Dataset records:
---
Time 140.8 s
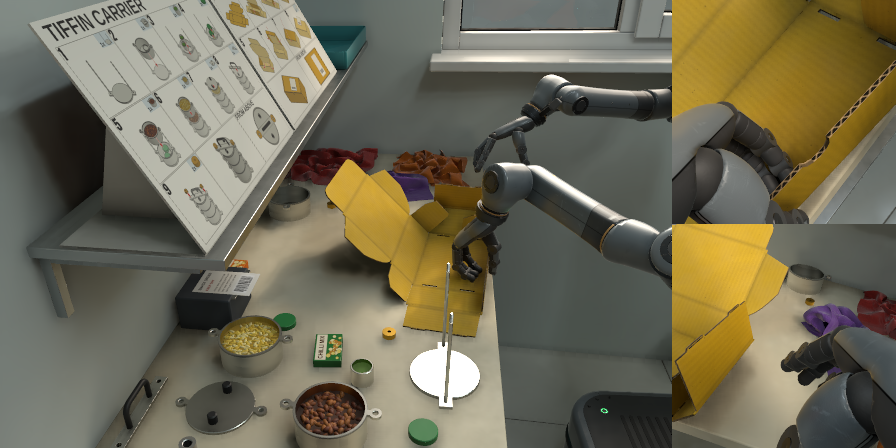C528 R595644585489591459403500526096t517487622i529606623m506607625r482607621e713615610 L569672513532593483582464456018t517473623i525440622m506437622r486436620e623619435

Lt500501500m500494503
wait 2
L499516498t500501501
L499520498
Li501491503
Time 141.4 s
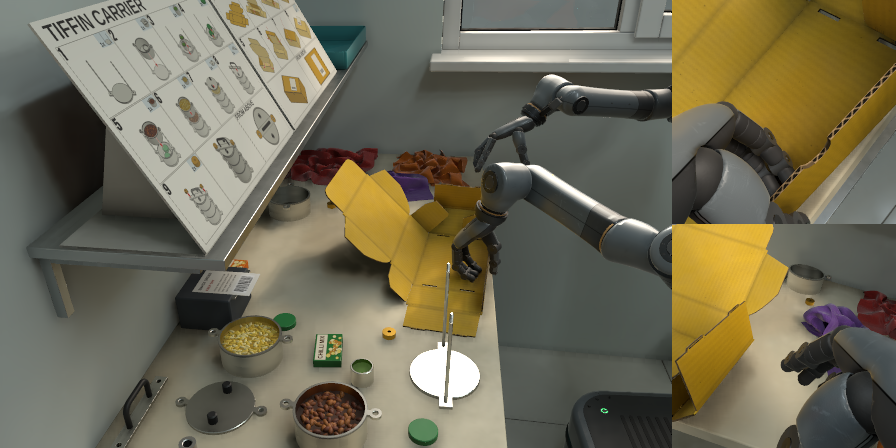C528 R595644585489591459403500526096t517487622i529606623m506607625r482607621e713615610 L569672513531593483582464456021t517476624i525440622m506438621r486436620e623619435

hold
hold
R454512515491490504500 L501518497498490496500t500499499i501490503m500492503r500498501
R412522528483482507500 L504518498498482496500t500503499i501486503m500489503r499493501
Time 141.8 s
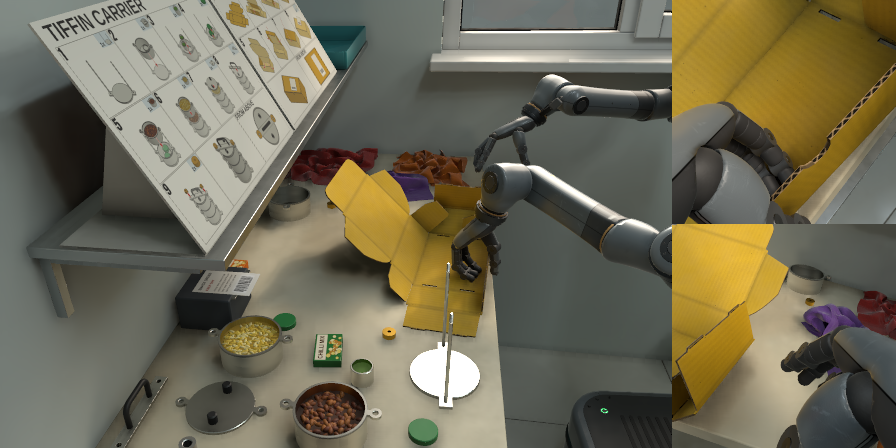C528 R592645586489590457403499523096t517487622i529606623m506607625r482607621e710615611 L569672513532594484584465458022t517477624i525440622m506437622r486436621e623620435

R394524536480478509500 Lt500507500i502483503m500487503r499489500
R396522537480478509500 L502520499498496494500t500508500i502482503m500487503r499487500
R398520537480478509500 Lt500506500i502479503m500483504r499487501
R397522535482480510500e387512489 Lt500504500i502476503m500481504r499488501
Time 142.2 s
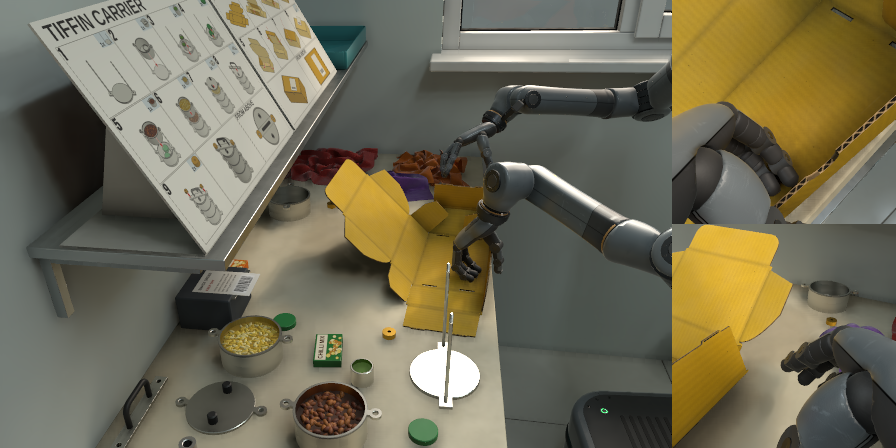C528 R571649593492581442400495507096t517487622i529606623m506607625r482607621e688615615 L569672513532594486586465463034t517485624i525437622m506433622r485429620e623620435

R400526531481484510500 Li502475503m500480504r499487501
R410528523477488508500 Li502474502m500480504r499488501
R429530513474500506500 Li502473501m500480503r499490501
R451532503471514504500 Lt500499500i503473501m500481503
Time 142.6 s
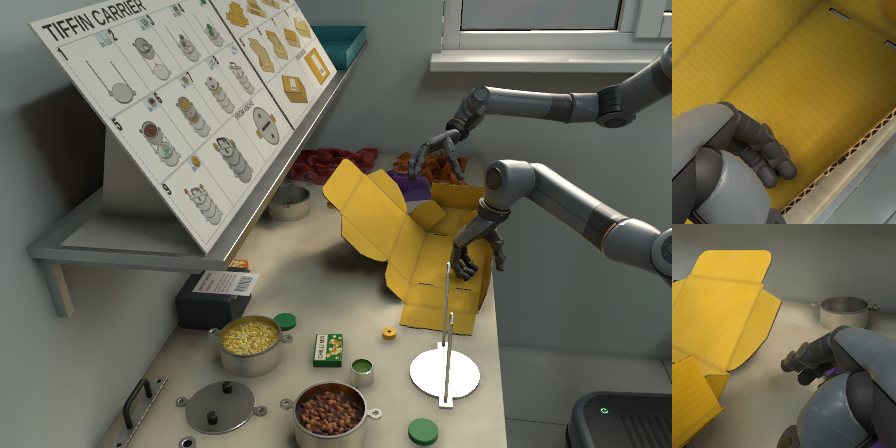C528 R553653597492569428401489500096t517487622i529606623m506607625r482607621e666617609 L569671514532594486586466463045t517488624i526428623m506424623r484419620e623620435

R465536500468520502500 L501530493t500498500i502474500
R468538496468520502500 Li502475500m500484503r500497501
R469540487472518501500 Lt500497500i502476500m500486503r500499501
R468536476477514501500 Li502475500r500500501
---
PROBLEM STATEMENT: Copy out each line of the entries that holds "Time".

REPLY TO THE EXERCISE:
Time 140.8 s
Time 141.4 s
Time 141.8 s
Time 142.2 s
Time 142.6 s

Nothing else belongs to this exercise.